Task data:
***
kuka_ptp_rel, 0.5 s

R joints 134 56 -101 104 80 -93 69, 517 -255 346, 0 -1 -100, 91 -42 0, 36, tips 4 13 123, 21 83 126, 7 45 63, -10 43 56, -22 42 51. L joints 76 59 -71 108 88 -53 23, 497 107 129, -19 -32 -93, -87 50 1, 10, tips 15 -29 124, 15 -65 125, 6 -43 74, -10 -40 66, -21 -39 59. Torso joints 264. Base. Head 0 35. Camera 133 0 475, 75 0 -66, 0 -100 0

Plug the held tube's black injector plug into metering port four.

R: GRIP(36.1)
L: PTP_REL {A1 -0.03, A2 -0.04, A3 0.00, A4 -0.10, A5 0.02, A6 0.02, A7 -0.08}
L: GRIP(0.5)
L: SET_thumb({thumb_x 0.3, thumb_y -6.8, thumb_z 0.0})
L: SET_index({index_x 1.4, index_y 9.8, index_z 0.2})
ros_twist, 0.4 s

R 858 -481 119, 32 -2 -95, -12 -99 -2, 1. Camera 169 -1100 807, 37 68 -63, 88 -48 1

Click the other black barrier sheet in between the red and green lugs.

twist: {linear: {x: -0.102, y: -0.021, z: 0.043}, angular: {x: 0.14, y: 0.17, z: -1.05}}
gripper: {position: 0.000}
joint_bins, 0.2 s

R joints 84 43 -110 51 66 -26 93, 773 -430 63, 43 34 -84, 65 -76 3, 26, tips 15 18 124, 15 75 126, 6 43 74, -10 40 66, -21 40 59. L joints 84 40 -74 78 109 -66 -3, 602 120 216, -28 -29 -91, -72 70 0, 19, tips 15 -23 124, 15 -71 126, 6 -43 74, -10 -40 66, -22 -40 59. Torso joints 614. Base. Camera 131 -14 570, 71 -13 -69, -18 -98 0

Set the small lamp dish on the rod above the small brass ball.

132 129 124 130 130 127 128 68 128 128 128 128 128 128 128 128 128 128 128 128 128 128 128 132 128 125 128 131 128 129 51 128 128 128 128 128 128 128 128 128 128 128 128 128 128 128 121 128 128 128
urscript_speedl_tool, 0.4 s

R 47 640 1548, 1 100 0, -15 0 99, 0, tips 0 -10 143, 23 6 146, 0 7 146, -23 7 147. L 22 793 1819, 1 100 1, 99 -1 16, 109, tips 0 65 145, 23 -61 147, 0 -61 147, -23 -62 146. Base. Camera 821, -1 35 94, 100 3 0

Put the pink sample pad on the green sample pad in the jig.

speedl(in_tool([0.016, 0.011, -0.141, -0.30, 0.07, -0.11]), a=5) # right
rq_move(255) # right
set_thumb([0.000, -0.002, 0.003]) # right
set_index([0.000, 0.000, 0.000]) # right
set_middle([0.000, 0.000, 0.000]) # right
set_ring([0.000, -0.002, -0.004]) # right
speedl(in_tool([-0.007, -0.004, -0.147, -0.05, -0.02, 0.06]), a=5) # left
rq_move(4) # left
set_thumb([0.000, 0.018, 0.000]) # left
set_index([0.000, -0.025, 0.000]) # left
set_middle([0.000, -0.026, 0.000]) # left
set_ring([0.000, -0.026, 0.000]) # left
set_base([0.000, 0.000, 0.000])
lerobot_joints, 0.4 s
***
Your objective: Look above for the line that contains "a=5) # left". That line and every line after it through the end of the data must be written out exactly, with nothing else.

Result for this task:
speedl(in_tool([-0.007, -0.004, -0.147, -0.05, -0.02, 0.06]), a=5) # left
rq_move(4) # left
set_thumb([0.000, 0.018, 0.000]) # left
set_index([0.000, -0.025, 0.000]) # left
set_middle([0.000, -0.026, 0.000]) # left
set_ring([0.000, -0.026, 0.000]) # left
set_base([0.000, 0.000, 0.000])
lerobot_joints, 0.4 s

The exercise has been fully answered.